Sindicado dos professores de São Luís repudia declaração de Guedes

Para a entidade que representa a categoria dos professores, Paulo Guede desconhece a qualidade do trabalho desenvolvido pelos servidores públicos
10/02/2020 às 13h00
Sindicado dos professores de São Luís repudia declaração de GuedesReprodução

A Direção do Sindeducação de São Luís repudiou, por meio de nota, a declaração do ministro da Economia, Paulo Guedes, que atingiu servidores públicos de todo o país.

"A infeliz declaração ocorreu na última sexta-feira, 7, durante evento realizado pela Escola Brasileira de Economia e Finanças, quando em discurso, o ministro comparou funcionários públicos a 'parasitas' ao anunciar o envio da reforma administrativa ao Congresso Nacional nesta semana, destaca trecho da nota.

O Sindeducação condenou a postura do ministro e cobrou retratação pública.

"Para a entidade sindical, não apenas Guedes, mas todo o atual Governo desconhece a qualidade do trabalho desenvolvido pelos servidores públicos brasileiros, em especial, os professores, que têm sofrido ataque mais intenso. A declaração, na verdade, tenta responsabilizar os trabalhadores do Setor Público pela má gestão do Governo, em relação às contas públicas.
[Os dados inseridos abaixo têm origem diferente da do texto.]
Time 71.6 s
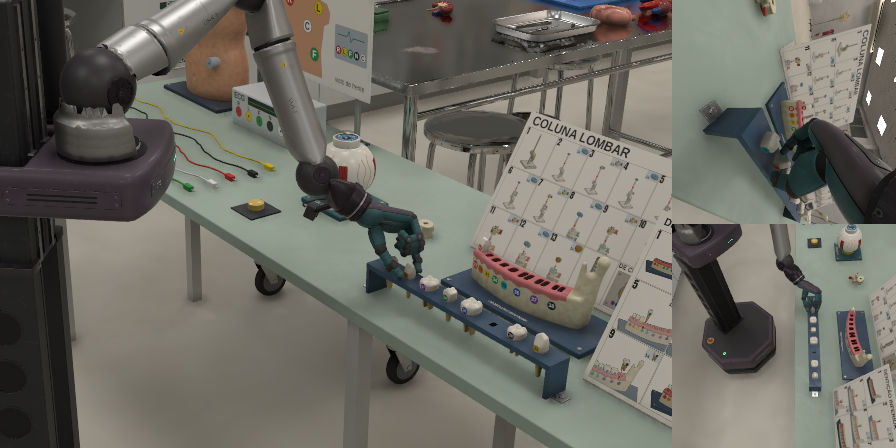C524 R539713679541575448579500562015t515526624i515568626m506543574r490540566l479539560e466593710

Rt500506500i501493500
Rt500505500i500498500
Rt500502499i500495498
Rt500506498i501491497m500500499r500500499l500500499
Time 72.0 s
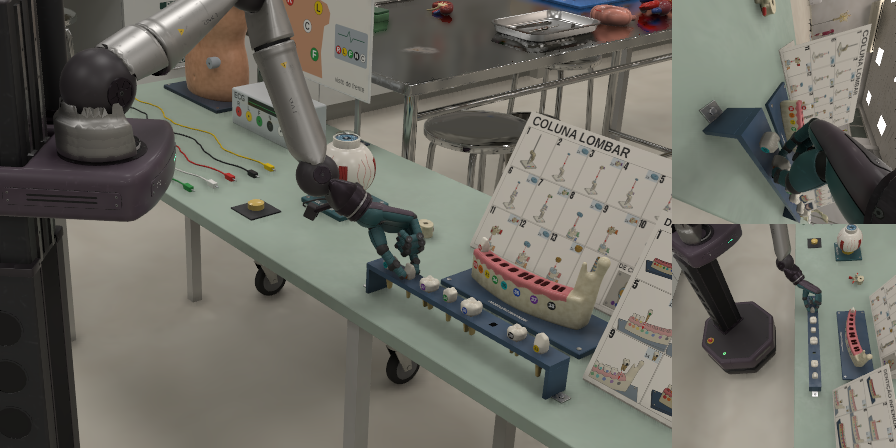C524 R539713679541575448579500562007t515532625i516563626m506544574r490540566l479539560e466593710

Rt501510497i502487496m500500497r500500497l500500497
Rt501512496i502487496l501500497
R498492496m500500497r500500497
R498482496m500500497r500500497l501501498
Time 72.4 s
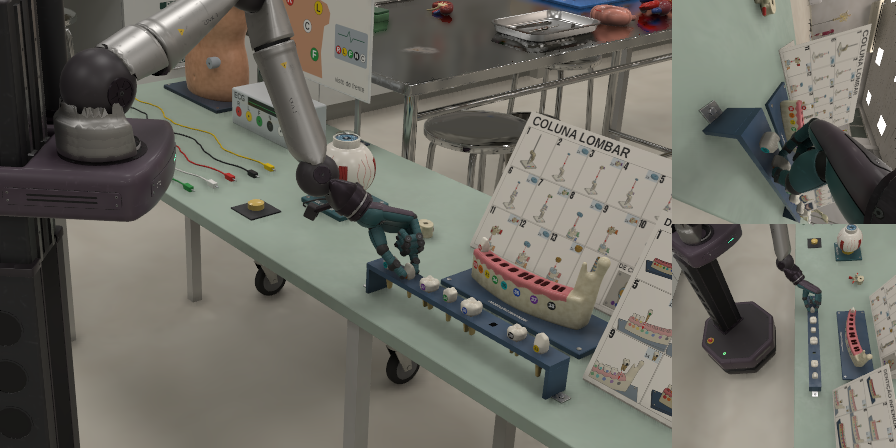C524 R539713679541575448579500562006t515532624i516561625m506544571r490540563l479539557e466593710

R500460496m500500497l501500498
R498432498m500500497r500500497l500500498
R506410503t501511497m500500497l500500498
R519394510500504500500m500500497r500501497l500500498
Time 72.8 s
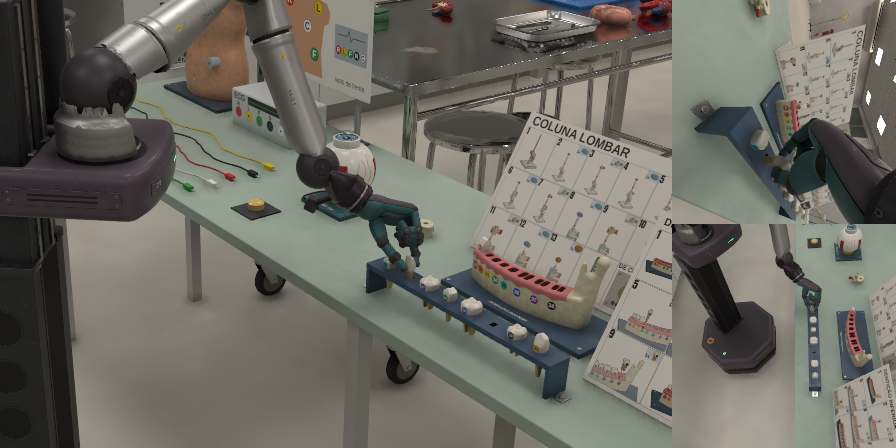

A Administração Federal cancela investimentos na área pública, precariza setores essenciais como Previdência Social (INSS), Educação e Saúde, mas privilegia gastos com publicidade para defender pautas como a Reforma da Previdência e Abstinência Sexual", completou.

O sindicato também atacou o Governo Federal.

"Ser parasita é integrar um Governo que precariza as relações de trabalho; eleva tempo de idade e de contribuição dos trabalhadores para aposentadoria, mas premia o alto escalão das Forças Armadas com um novo Plano de Carreiras, e salários que chegam até R$ 33 mil; promove cortes na Educação Pública; incentiva a destruição do Meio Ambiente; entrega as Empresas Públicas aos especuladores estrangeiros, e o pior, implementa políticas de incentivo ao Mercado Financeiro, que não produz e apenas especula em cima dos trabalhadores que geram produção e renda", finaliza.